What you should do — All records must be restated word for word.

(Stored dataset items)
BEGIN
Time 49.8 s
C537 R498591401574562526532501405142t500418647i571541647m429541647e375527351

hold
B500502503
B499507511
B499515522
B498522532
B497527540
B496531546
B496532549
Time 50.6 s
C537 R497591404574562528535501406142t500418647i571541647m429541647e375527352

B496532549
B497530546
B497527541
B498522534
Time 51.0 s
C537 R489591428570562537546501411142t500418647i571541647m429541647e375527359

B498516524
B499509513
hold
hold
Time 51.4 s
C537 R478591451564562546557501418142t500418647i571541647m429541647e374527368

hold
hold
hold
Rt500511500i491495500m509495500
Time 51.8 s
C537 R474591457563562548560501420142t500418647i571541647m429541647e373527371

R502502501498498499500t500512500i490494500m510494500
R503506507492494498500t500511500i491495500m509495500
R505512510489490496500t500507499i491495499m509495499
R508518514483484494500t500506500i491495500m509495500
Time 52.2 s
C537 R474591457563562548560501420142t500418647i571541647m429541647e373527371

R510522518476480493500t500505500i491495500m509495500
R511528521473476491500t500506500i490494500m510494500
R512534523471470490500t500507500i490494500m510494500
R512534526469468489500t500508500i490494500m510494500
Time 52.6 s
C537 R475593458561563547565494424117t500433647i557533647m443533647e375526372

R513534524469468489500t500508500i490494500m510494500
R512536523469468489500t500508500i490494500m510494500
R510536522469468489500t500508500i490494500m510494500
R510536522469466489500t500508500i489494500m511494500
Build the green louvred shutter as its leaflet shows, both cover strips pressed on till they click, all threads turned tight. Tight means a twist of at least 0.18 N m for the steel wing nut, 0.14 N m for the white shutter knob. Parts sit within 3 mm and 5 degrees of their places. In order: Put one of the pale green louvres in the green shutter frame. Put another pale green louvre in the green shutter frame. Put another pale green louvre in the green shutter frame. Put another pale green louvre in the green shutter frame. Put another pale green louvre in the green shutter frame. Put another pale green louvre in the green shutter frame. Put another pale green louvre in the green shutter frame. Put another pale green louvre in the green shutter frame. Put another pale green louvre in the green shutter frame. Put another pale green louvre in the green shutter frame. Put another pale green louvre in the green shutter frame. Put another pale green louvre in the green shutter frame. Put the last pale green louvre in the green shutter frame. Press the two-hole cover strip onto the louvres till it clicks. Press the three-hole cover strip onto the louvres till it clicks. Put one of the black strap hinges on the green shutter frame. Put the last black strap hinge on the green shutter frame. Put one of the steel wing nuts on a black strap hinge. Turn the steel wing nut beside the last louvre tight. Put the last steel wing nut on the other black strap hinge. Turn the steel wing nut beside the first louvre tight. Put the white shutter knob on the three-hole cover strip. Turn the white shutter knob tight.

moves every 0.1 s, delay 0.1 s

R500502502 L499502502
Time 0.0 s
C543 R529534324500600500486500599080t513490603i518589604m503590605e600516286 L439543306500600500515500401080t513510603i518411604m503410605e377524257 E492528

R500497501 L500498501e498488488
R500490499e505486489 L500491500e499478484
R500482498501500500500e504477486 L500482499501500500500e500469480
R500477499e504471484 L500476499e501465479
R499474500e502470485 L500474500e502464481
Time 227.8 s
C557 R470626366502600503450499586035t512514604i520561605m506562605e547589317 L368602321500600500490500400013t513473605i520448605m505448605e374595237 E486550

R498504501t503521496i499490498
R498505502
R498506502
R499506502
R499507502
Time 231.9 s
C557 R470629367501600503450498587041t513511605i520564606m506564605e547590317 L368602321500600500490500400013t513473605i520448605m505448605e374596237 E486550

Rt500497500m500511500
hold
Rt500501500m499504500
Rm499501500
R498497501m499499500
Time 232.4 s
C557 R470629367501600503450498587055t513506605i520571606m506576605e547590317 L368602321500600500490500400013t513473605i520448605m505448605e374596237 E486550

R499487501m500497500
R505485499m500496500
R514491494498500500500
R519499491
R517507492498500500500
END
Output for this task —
Time 49.8 s
C537 R498591401574562526532501405142t500418647i571541647m429541647e375527351

hold
B500502503
B499507511
B499515522
B498522532
B497527540
B496531546
B496532549
Time 50.6 s
C537 R497591404574562528535501406142t500418647i571541647m429541647e375527352

B496532549
B497530546
B497527541
B498522534
Time 51.0 s
C537 R489591428570562537546501411142t500418647i571541647m429541647e375527359

B498516524
B499509513
hold
hold
Time 51.4 s
C537 R478591451564562546557501418142t500418647i571541647m429541647e374527368

hold
hold
hold
Rt500511500i491495500m509495500
Time 51.8 s
C537 R474591457563562548560501420142t500418647i571541647m429541647e373527371

R502502501498498499500t500512500i490494500m510494500
R503506507492494498500t500511500i491495500m509495500
R505512510489490496500t500507499i491495499m509495499
R508518514483484494500t500506500i491495500m509495500
Time 52.2 s
C537 R474591457563562548560501420142t500418647i571541647m429541647e373527371

R510522518476480493500t500505500i491495500m509495500
R511528521473476491500t500506500i490494500m510494500
R512534523471470490500t500507500i490494500m510494500
R512534526469468489500t500508500i490494500m510494500
Time 52.6 s
C537 R475593458561563547565494424117t500433647i557533647m443533647e375526372

R513534524469468489500t500508500i490494500m510494500
R512536523469468489500t500508500i490494500m510494500
R510536522469468489500t500508500i490494500m510494500
R510536522469466489500t500508500i489494500m511494500
Build the green louvred shutter as its leaflet shows, both cover strips pressed on till they click, all threads turned tight. Tight means a twist of at least 0.18 N m for the steel wing nut, 0.14 N m for the white shutter knob. Parts sit within 3 mm and 5 degrees of their places. In order: Put one of the pale green louvres in the green shutter frame. Put another pale green louvre in the green shutter frame. Put another pale green louvre in the green shutter frame. Put another pale green louvre in the green shutter frame. Put another pale green louvre in the green shutter frame. Put another pale green louvre in the green shutter frame. Put another pale green louvre in the green shutter frame. Put another pale green louvre in the green shutter frame. Put another pale green louvre in the green shutter frame. Put another pale green louvre in the green shutter frame. Put another pale green louvre in the green shutter frame. Put another pale green louvre in the green shutter frame. Put the last pale green louvre in the green shutter frame. Press the two-hole cover strip onto the louvres till it clicks. Press the three-hole cover strip onto the louvres till it clicks. Put one of the black strap hinges on the green shutter frame. Put the last black strap hinge on the green shutter frame. Put one of the steel wing nuts on a black strap hinge. Turn the steel wing nut beside the last louvre tight. Put the last steel wing nut on the other black strap hinge. Turn the steel wing nut beside the first louvre tight. Put the white shutter knob on the three-hole cover strip. Turn the white shutter knob tight.

moves every 0.1 s, delay 0.1 s

R500502502 L499502502
Time 0.0 s
C543 R529534324500600500486500599080t513490603i518589604m503590605e600516286 L439543306500600500515500401080t513510603i518411604m503410605e377524257 E492528

R500497501 L500498501e498488488
R500490499e505486489 L500491500e499478484
R500482498501500500500e504477486 L500482499501500500500e500469480
R500477499e504471484 L500476499e501465479
R499474500e502470485 L500474500e502464481
Time 227.8 s
C557 R470626366502600503450499586035t512514604i520561605m506562605e547589317 L368602321500600500490500400013t513473605i520448605m505448605e374595237 E486550

R498504501t503521496i499490498
R498505502
R498506502
R499506502
R499507502
Time 231.9 s
C557 R470629367501600503450498587041t513511605i520564606m506564605e547590317 L368602321500600500490500400013t513473605i520448605m505448605e374596237 E486550

Rt500497500m500511500
hold
Rt500501500m499504500
Rm499501500
R498497501m499499500
Time 232.4 s
C557 R470629367501600503450498587055t513506605i520571606m506576605e547590317 L368602321500600500490500400013t513473605i520448605m505448605e374596237 E486550

R499487501m500497500
R505485499m500496500
R514491494498500500500
R519499491
R517507492498500500500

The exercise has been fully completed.